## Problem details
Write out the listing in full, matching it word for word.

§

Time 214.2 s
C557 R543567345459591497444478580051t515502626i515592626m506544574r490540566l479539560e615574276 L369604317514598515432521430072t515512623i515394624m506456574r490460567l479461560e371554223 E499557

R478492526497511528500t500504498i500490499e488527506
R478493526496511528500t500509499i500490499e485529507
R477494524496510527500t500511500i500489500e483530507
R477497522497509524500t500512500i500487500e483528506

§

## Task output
Time 214.2 s
C557 R543567345459591497444478580051t515502626i515592626m506544574r490540566l479539560e615574276 L369604317514598515432521430072t515512623i515394624m506456574r490460567l479461560e371554223 E499557

R478492526497511528500t500504498i500490499e488527506
R478493526496511528500t500509499i500490499e485529507
R477494524496510527500t500511500i500489500e483530507
R477497522497509524500t500512500i500487500e483528506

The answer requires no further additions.